You don’t expect to be old. But then you start to spy glimpses of someone who is only vaguely familiar.
You’ve changed. You’re thicker now. Not overweight, just sturdier. It’s ironic. Then there’s the hair. What you do have is turning silver. When you smile in photographs you see deep lines on your face. Trenches, really.
Mental note: Don’t smile in photographs.
These changes are not fair. You’re physically stronger and more intellectually capable than ever. Yet you have less life left in you than you had yesterday. And far less than the beautiful creatures who pass you in the aisles of the market. Or on the beach. Especially on the beach. Invincible souls oblivious to what comes next.
As well they should be.
There’s peace in naiveté. Bliss in ignorance. But when we’re young we fill the void with other worries. Work. Money. Relationships. Cliche’d life drama that we eventually learn does little more than establish the trenches that we’ll one day wonder how they got there. We used sunscreen, after all.
Straight up in the mirror you’re fine. The changes have been so gradual that you know the person in there. Sure you’re older, but it’s not terrible.
Besides, getting older is the prize for everything that’s come before.
No, it’s the photographs that make you wonder just who you are now. Because this is how others see you. People who don’t know that you were once a star athlete with a full head of black hair. Someone who could dance the night away with the prettiest girl in the club, then go home and not sleep at all. A sun God.
A God God.
And so you reject the image you see. Because you’re only as old as you feel, they say. Which is complete bullshit. You’re as old as you look to others. Pretty women no longer give you a second look. Now you’re their father. Or worse.

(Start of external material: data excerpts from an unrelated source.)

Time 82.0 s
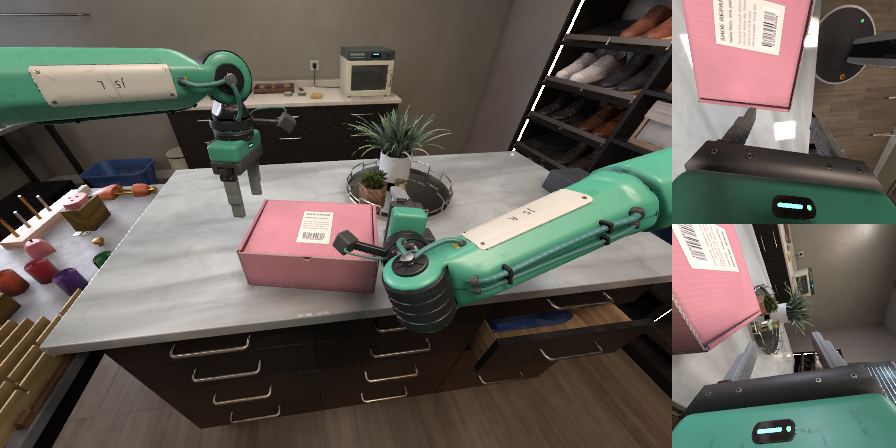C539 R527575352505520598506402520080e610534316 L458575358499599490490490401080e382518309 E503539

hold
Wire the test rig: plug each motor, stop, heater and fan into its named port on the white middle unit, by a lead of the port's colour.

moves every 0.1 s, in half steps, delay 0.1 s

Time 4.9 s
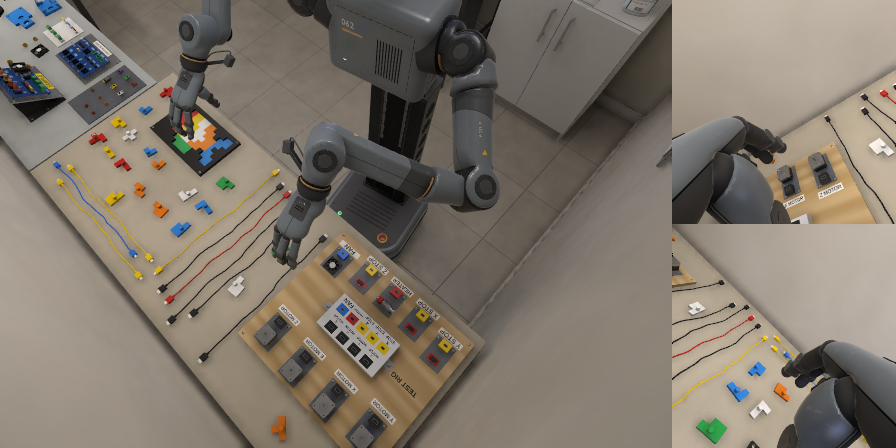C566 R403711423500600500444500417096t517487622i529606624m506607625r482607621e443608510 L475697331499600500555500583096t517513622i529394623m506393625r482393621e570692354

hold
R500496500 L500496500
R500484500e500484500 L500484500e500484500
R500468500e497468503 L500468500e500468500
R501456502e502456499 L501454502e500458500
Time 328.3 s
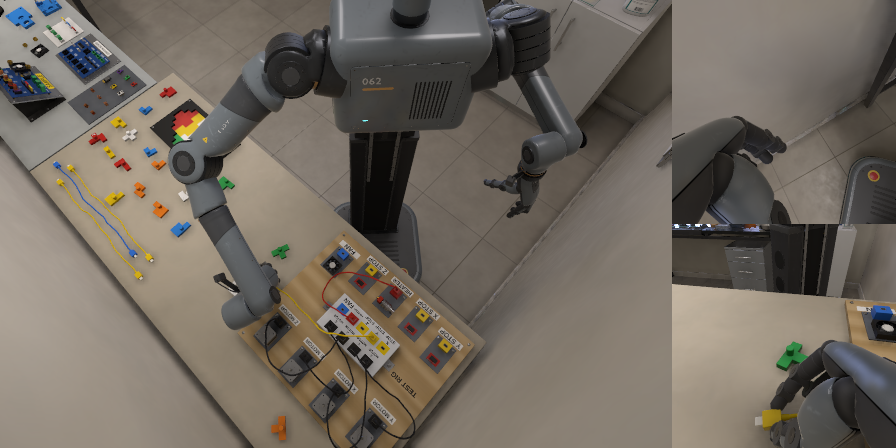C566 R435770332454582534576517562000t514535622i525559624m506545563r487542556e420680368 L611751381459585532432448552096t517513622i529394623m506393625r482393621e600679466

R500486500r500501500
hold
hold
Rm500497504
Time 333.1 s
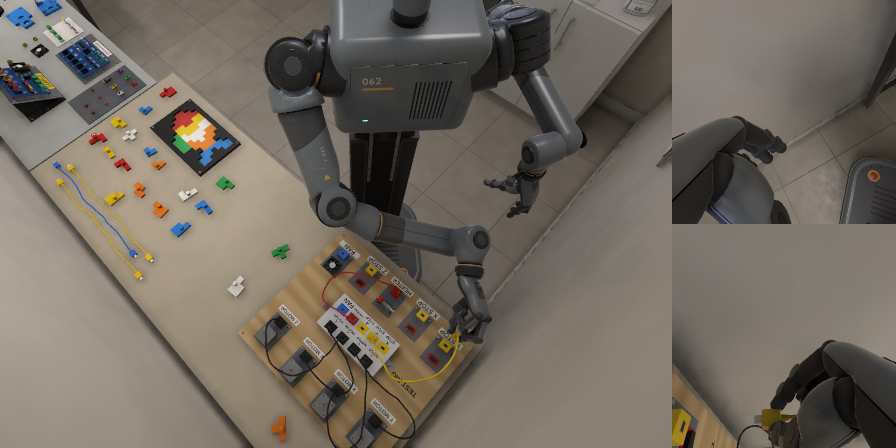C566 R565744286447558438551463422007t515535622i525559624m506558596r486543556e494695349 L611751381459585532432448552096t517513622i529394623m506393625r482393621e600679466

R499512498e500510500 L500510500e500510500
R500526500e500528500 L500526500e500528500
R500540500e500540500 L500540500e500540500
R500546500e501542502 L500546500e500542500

Your teenage daughter, now that’s change. A shadow of the little girl who you used to walk the beach with holding hands on summer vacation. Today she’s a woman in a skimpy black bikini. The kind of woman men look at because their minds have been poisoned with images of teenage girls selling them things to make them feel younger.
How will you protect her from the wolves that rage behind the glass as she passes by on her morning run? Youth pulsing through her veins driving her forward under the rising sun.
You need that gun. You’re not forty anymore.
The beach house you’re renting is worn from twenty years enduring the salty mist that eats it every day. Rusting hinges. Weathered wood. And yet the sea is the same as it’s always been. A long straight line that kisses the sky. Just like when you were a boy.
The ocean doesn’t care that you have been away for a while.
***
Eric Pennington
Aug 10, 2015
Solomon. So much of who we are, and who we become, develops over a lifetime. Eternity winds its way through our veins. Van Morrison makes it easier for me.